エビ・カニ等の甲殻類は成人の食物アレルギーにとって最も重要な原因食品です。甲殻類の主要アレルゲンはトロポミオシンです。トロポミオシンは筋原繊維タンパク質の一種で、塩濃度が高い溶液に溶ける性質があります。トロポミオシンは筋収縮に関与しています。また、加熱に対して非常に安定しており、この性質もアレルゲンになりやすい条件を備えています。

トロポミオシンは甲殻類の主要アレルゲンであるだけでなく、軟体動物の主要アレルゲンでもあります。また、同じ節足動物である昆虫類、ダニ類の主要アレルゲンでもあります。トロポミオシンは無脊椎動物に共通のアレルゲンであり、お互いに抗原交差性を示すこともわかっています。つまり、エビアレルギーの人の多くはカニにも反応するのです。それだけでなく、ハウスダストの中のダニの死骸やゴキブリの糞に反応する人は、エビ・カニアレルギーになる可能性が高いといえます。

甲殻類は、魚肉製品やしらすなどに混じってしまうことがあります。また、海苔の藻に付着している小さな甲殻類が、成形時に巻き込まれてそのまま一緒に海苔になってしまうこともあります。これらを完全に取り除くのは困難なので、食べる際には注意が必要です。食品表示においても、エビ・カニの混入が考えられる場合にはその旨を表記することが望ましいとされています。

貝類・イカ・タコ(軟体動物)の食物アレルギー

甲殻類のアレルギーと比較すると、軟体動物のアレルギーは例が多くはありません。しかし、軟体動物のアレルギーは、甲殻類のアレルギーと密接な関係があり、軽視することはできません。
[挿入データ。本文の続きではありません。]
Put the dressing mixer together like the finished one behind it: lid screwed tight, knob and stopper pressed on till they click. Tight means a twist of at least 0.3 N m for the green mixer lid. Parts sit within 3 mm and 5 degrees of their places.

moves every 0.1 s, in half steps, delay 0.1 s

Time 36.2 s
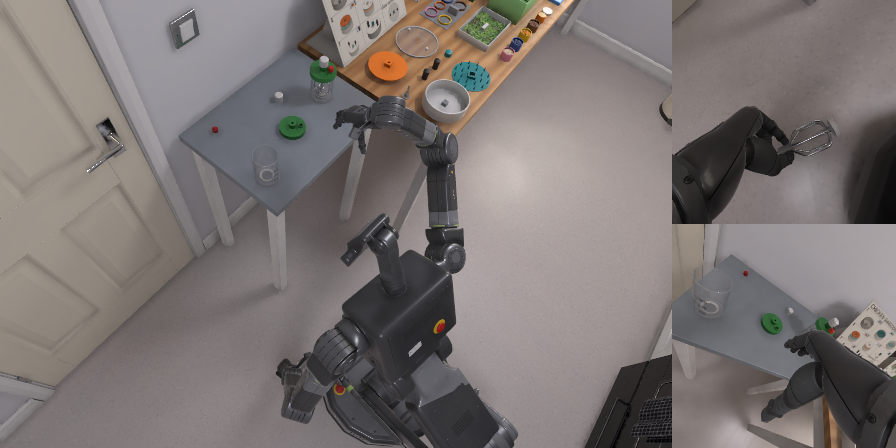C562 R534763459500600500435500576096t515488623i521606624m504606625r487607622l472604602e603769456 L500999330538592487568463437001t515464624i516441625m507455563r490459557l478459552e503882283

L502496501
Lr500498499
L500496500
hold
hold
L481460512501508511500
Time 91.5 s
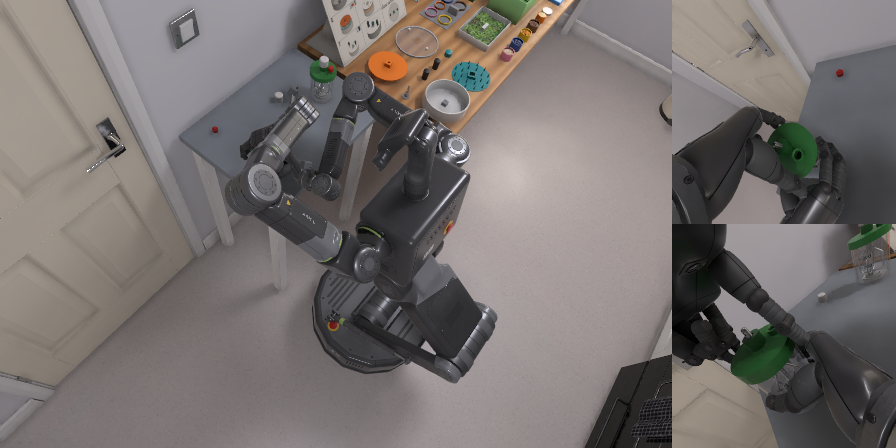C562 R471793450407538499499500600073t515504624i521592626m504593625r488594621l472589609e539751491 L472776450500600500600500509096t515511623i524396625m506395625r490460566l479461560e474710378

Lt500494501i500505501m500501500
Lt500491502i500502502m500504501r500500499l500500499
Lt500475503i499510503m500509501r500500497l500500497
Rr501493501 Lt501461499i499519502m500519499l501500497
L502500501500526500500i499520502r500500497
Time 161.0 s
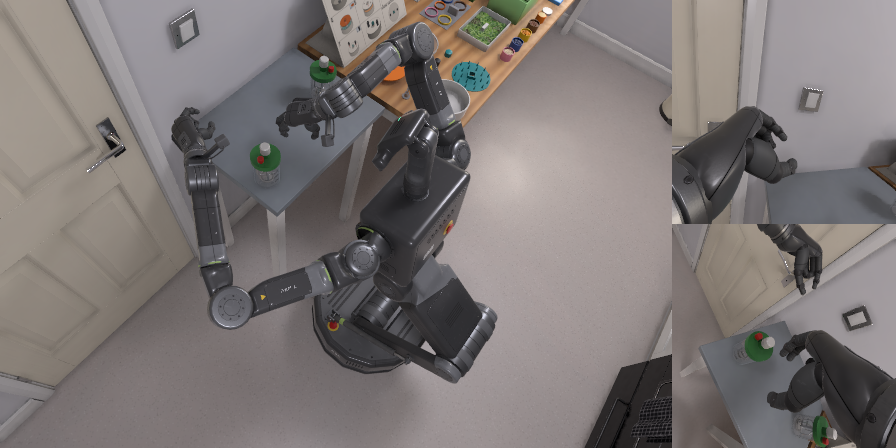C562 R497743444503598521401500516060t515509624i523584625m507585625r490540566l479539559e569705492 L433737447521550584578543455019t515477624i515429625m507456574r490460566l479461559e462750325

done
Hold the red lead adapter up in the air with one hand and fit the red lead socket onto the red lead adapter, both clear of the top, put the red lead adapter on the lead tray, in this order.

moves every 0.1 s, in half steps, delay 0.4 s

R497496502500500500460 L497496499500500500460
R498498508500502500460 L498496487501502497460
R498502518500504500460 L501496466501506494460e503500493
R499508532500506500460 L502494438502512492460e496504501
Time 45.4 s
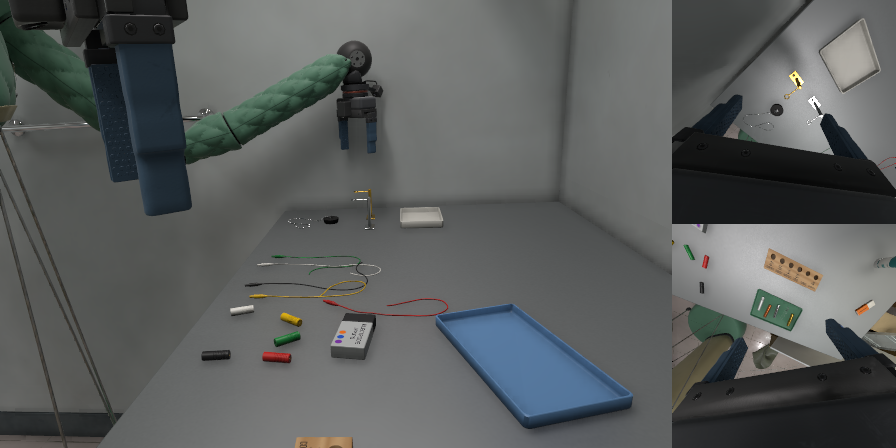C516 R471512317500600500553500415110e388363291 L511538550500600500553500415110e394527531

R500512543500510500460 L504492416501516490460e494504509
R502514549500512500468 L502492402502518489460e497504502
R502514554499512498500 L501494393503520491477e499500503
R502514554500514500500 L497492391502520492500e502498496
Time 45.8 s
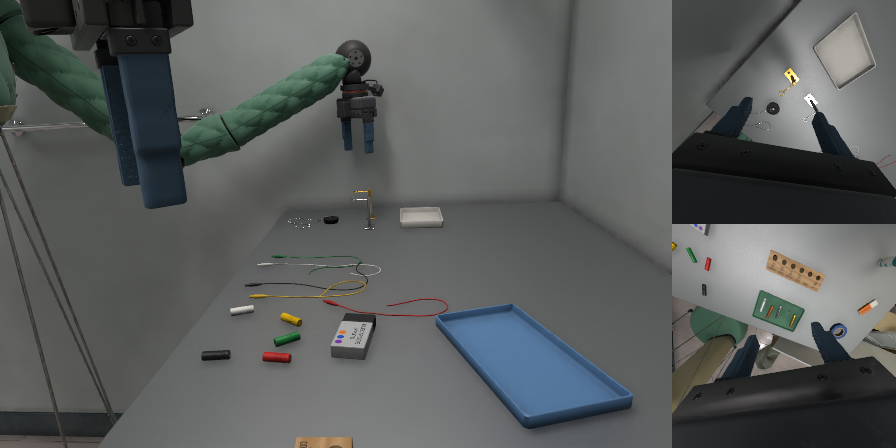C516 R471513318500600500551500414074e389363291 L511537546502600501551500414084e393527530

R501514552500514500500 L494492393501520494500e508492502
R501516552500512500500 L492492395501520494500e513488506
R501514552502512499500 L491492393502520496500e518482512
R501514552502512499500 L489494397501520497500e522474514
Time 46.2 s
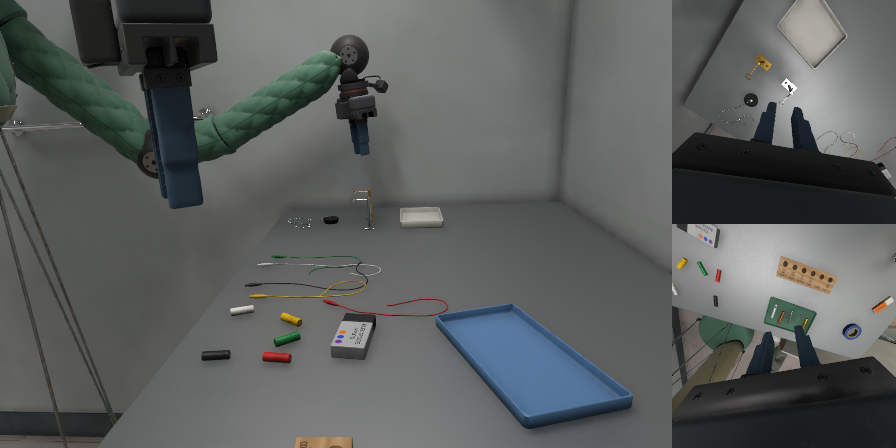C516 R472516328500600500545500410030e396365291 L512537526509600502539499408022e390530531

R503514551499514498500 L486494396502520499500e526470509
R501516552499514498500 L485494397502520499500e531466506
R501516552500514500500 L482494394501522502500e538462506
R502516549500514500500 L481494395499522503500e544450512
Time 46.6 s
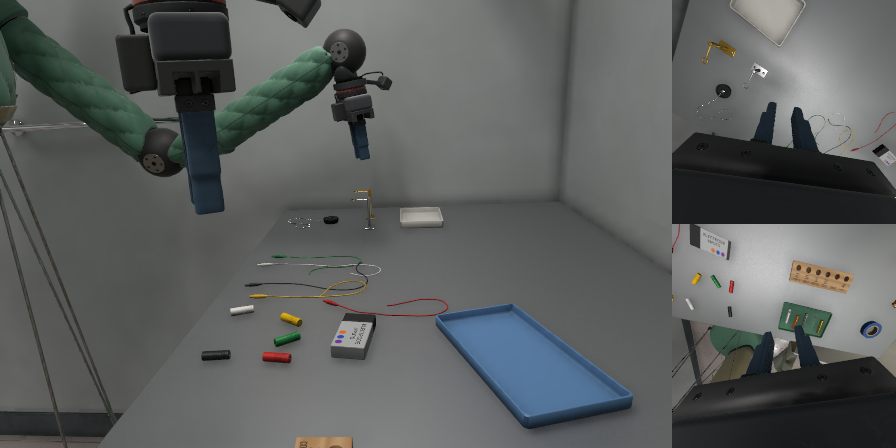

軟体動物の主要アレルゲンも、トロポミオシンであることが判明しています。貝類と頭足類のトロポミオシンは抗原交差性を示すことがわかっています。さらに、頭足類、巻貝といった分類上同じ仲間の軟体動物が持つトロポミオシンの配列相同性は90%以上と非常に高くなっています。

軟体動物でアレルギーを起こす患者は甲殻類でもアレルギーを起こすことが多く、甲殻類と軟体動物のトロポミオシンの抗原交差性で説明がつきます。しかし、配列相同性は60%程度とそれほど高くないため、甲殻類のトロポミオシンの方が抗体と結びつく力が強いのではないかと推察されています。

海産物で起こるアレルギーは、魚と甲殻類・軟体動物という2つのグループに分けて考えることができそうです。しかし、水産加工食品は多くの場合色々なものが混じっているので、アレルギーのある人にとっては死活問題ですね。製造工程や表示の厳重な管理が求められます。

サバの生き腐れ―アレルギー様食中毒―

「サバにあたる」とよくいわれますが、これはアレルギー様食中毒のことを指しています。アレルギー様食中毒は、アレルギーではありません。サバがアレルギーを起こしやすいとよく言われるのは、アレルギー様食中毒とアレルギーを混同しているためと思われます。

アレルギー様食中毒の原因は、サバやサンマ等の筋肉中に蓄積されたヒスタミンを原因とする食中毒です。この中毒は免疫系を介さないため、仮性アレルギーと呼ばれ、アレルギーとは区別されます。

ヒスタミンは新鮮な赤身魚には含まれず、貯蔵中に細菌の作用を受けて生成されます。高濃度の翡翠を含む食品を摂取すると、30〜60分後くらいに顔の熱感、頭痛、腹痛、じんましん等のアレルギー様症状が現れます。

サバ本体のせいではないアレルギーとしては、サバについていたアニサキスによるものがあります。アニサキスは生きていれば胃や腸に食い込んで悪さをしますが、体に含まれるアレルゲンは18種類もあるということがこれまでに判明しています。魚アレルギーだと思われていた人が実はアニサキスだったと思われるケースもあるそうです。

『魚貝類とアレルギー(改訂版) ベルソーブックス013』内容紹介まとめ

アレルゲンが体内に取り込まれ、免疫システムが反応することによって起こるアレルギー。食品としての経口摂取による食物アレルギーの中で、魚貝類が原因となって起こるものについて、食物アレルギーの起こるメカニズムも含めてやさしく解説しました。
魚類、甲殻類、軟体動物という代表的な分類別の解説に加え、職業性アレルギー等の魚貝類が関わる特殊なアレルギー、食品分野における予防や対策についても項を設けました。